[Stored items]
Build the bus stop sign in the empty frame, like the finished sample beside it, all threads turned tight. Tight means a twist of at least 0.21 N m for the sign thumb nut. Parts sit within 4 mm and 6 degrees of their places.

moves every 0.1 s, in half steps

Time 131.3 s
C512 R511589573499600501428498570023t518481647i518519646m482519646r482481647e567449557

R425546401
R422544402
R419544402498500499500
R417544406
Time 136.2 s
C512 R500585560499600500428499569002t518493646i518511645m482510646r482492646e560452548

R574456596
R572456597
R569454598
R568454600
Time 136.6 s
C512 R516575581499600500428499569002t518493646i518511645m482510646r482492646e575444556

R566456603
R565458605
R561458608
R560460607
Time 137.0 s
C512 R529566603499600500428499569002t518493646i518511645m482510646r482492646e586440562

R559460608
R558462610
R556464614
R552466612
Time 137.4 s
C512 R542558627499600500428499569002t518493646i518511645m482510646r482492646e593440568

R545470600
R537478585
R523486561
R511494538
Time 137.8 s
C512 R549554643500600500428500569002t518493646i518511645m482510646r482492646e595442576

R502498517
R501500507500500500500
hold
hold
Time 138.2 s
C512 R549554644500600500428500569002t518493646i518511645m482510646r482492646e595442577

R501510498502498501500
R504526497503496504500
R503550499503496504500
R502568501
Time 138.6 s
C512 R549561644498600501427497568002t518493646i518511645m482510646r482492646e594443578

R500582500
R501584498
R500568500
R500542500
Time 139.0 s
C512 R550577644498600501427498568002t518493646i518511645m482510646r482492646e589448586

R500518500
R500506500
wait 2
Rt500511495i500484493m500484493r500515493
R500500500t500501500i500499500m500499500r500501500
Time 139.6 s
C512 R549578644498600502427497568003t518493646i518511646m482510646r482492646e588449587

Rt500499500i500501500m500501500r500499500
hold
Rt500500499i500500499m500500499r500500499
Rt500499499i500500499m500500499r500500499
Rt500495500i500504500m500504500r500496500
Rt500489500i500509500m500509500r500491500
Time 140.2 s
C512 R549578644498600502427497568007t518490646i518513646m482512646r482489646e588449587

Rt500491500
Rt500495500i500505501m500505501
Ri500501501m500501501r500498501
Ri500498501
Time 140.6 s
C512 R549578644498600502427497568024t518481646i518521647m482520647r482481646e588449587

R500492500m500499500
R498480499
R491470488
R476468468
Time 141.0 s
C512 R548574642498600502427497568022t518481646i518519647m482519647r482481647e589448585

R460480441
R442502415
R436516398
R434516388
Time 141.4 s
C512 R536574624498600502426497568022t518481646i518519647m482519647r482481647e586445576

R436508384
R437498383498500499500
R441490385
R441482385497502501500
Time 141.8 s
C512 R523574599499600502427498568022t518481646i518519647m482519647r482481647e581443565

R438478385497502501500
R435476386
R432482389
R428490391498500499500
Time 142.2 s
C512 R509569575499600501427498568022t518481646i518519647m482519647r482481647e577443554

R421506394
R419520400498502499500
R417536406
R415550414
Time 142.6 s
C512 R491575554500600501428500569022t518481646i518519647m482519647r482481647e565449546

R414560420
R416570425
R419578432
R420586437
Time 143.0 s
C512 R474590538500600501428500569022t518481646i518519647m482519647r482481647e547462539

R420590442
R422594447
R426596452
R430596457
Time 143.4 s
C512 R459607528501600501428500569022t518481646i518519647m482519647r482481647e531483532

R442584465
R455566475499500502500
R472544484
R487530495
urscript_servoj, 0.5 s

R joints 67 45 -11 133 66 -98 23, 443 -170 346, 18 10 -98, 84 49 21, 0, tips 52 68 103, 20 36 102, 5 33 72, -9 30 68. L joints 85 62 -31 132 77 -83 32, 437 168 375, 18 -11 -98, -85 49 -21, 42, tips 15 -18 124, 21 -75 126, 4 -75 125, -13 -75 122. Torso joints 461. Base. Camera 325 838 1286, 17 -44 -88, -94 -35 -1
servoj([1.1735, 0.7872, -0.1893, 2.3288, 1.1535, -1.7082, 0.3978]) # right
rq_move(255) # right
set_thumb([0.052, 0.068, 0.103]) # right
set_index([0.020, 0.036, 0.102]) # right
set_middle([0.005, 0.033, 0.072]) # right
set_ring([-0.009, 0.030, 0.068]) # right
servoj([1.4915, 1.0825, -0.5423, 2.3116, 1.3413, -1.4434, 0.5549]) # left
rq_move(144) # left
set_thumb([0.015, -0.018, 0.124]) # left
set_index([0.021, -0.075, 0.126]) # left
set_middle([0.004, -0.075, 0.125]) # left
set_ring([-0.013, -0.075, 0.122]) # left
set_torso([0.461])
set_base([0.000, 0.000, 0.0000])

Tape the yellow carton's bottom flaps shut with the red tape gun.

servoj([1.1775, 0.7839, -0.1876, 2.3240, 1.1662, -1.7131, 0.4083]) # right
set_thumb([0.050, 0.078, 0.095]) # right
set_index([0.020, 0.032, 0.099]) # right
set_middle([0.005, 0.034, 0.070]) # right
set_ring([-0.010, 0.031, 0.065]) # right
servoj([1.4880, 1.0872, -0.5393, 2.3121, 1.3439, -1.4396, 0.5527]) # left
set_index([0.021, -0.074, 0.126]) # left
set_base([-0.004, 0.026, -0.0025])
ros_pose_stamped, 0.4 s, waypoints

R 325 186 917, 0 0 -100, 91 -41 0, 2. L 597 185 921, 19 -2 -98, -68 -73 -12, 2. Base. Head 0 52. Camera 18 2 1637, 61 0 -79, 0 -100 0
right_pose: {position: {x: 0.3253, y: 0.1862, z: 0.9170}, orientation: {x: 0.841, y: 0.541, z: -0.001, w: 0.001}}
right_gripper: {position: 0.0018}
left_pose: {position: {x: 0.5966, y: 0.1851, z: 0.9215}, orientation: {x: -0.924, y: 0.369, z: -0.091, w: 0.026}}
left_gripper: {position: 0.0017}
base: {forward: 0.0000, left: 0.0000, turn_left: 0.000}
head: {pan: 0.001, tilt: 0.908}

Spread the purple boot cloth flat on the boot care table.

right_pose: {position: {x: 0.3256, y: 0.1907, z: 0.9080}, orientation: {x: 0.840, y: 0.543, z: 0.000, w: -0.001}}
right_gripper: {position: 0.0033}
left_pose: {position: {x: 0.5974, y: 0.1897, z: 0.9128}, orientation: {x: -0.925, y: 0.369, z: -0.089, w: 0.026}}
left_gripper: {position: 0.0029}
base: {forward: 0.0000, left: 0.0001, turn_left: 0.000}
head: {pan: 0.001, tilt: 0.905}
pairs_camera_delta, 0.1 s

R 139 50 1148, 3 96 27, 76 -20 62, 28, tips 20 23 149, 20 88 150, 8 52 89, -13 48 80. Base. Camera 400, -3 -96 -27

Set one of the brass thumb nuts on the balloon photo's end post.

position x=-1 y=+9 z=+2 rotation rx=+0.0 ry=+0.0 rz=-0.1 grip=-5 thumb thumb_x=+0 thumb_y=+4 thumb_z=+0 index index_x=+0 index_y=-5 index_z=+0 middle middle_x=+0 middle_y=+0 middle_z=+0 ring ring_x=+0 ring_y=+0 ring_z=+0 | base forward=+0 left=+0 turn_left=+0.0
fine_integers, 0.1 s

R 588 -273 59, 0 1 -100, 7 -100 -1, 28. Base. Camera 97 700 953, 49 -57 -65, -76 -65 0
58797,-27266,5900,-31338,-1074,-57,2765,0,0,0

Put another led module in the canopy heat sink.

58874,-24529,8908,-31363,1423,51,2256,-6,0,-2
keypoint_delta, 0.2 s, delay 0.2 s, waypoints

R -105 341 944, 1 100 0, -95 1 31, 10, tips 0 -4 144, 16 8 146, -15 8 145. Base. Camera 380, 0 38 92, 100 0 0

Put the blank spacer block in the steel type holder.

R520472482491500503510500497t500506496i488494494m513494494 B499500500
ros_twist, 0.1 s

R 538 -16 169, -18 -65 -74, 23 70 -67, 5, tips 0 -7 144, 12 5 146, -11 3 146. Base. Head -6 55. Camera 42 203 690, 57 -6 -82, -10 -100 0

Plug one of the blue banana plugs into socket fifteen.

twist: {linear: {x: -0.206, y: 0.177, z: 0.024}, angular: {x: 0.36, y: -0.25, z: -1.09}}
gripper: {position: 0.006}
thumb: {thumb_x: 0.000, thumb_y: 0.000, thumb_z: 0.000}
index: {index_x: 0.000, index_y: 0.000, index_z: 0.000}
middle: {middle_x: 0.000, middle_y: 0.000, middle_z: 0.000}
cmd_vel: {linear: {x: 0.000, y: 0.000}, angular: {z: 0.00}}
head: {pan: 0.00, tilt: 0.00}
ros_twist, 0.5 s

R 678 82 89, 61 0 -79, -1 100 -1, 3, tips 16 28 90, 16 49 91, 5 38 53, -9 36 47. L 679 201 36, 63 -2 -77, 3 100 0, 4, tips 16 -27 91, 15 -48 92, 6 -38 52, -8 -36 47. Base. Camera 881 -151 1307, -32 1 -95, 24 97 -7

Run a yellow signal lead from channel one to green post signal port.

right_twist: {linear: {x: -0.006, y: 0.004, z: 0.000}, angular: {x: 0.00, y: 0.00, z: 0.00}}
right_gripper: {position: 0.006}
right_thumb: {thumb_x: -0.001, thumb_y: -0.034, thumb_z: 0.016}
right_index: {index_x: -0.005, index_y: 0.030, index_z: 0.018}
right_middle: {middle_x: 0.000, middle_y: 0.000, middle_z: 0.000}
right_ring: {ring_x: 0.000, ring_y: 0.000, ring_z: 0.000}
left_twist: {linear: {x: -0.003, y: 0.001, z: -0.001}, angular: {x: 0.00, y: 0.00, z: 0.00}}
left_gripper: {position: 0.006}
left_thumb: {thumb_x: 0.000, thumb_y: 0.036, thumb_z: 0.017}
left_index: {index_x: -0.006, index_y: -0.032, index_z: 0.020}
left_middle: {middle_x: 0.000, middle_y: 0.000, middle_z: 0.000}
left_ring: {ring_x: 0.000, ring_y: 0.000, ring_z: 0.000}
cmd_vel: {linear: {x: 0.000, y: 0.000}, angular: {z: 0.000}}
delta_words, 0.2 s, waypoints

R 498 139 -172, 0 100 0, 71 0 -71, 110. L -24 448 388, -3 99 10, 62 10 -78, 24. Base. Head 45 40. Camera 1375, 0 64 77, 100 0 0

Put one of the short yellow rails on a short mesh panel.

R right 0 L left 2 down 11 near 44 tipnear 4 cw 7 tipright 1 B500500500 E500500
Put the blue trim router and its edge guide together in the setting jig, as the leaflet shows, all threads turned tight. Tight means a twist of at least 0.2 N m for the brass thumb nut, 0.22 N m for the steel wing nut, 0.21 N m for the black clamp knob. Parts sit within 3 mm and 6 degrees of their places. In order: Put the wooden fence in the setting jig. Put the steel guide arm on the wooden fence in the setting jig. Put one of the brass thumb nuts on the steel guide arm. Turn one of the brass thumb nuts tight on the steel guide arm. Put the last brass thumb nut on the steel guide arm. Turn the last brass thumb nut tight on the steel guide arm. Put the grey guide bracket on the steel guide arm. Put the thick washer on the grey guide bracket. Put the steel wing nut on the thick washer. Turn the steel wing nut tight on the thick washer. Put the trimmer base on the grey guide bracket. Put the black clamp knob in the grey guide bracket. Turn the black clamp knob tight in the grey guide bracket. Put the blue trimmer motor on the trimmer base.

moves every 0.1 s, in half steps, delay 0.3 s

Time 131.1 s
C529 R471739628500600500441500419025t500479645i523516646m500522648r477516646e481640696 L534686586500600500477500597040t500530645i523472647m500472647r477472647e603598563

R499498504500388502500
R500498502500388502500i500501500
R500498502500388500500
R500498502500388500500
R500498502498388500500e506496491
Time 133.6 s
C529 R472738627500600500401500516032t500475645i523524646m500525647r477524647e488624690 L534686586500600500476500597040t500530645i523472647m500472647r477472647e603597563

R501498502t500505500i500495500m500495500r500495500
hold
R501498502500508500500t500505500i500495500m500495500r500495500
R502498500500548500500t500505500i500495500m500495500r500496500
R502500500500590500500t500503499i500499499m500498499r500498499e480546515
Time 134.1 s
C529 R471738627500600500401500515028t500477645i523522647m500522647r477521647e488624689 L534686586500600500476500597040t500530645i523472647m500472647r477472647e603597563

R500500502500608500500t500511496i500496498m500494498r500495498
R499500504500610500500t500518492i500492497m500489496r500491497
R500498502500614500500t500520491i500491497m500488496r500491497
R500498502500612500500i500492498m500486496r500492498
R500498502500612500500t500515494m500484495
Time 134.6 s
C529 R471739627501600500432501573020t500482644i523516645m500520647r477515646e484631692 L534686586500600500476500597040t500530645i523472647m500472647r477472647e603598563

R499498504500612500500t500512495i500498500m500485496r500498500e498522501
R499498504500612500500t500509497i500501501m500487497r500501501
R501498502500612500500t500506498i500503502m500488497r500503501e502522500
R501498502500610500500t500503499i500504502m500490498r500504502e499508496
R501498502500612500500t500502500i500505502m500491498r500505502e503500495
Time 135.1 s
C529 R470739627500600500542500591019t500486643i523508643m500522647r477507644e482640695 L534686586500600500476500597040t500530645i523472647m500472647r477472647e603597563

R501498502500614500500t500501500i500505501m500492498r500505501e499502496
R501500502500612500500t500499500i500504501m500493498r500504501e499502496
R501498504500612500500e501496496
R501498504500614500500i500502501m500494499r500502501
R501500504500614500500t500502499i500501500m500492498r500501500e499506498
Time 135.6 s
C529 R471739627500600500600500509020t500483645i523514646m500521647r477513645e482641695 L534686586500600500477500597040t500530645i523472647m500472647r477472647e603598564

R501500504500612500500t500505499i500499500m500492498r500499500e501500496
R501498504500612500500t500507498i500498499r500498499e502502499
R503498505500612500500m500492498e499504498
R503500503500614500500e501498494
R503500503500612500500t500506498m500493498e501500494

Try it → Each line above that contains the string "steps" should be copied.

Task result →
moves every 0.1 s, in half steps
moves every 0.1 s, in half steps, delay 0.3 s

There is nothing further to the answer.